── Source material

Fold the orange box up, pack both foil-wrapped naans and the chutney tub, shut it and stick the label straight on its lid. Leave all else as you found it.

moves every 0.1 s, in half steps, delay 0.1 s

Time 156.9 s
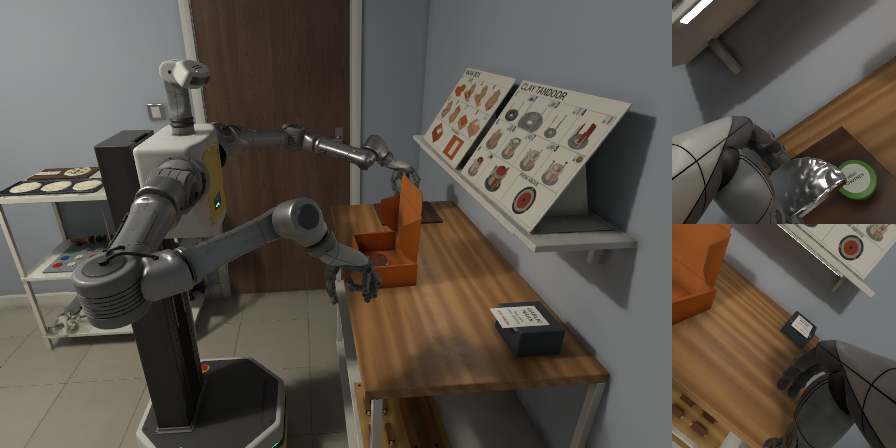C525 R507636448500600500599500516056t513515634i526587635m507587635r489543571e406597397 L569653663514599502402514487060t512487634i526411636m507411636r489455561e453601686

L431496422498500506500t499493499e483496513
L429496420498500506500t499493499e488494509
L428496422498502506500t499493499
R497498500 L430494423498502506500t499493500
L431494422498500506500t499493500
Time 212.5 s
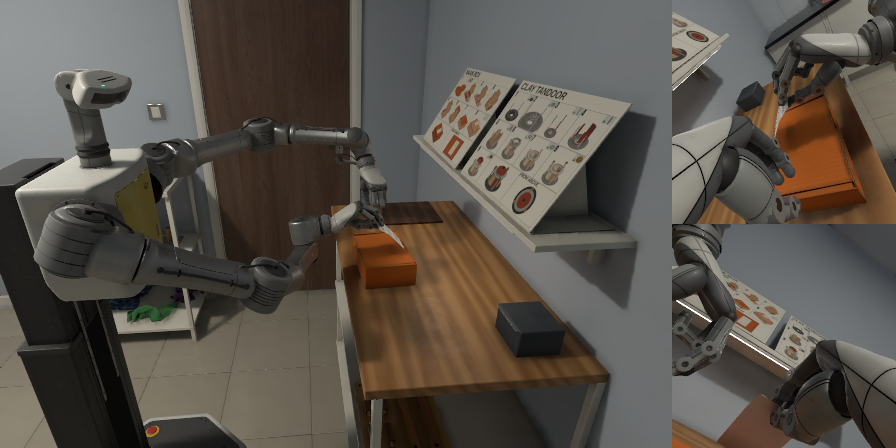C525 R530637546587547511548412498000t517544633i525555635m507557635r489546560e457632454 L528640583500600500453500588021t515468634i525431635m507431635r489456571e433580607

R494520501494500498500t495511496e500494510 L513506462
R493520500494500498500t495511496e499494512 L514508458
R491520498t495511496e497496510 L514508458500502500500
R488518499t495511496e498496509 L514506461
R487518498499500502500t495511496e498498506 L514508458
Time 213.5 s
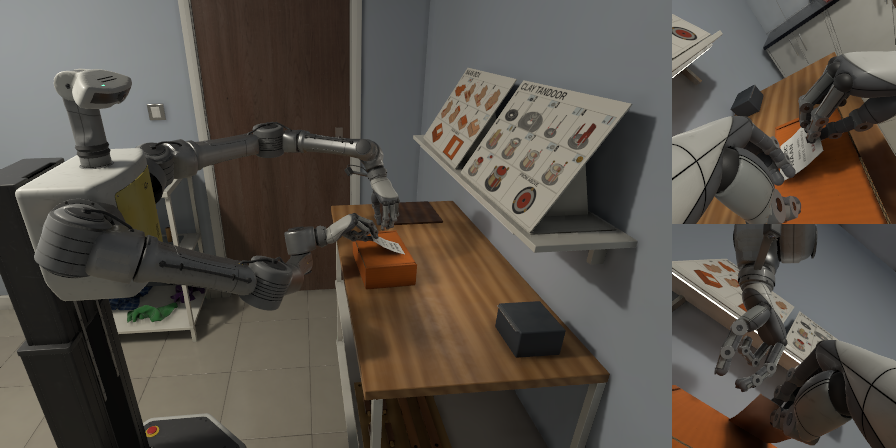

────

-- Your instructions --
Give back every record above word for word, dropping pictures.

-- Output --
Fold the orange box up, pack both foil-wrapped naans and the chutney tub, shut it and stick the label straight on its lid. Leave all else as you found it.

moves every 0.1 s, in half steps, delay 0.1 s

Time 156.9 s
C525 R507636448500600500599500516056t513515634i526587635m507587635r489543571e406597397 L569653663514599502402514487060t512487634i526411636m507411636r489455561e453601686

L431496422498500506500t499493499e483496513
L429496420498500506500t499493499e488494509
L428496422498502506500t499493499
R497498500 L430494423498502506500t499493500
L431494422498500506500t499493500
Time 212.5 s
C525 R530637546587547511548412498000t517544633i525555635m507557635r489546560e457632454 L528640583500600500453500588021t515468634i525431635m507431635r489456571e433580607

R494520501494500498500t495511496e500494510 L513506462
R493520500494500498500t495511496e499494512 L514508458
R491520498t495511496e497496510 L514508458500502500500
R488518499t495511496e498496509 L514506461
R487518498499500502500t495511496e498498506 L514508458
Time 213.5 s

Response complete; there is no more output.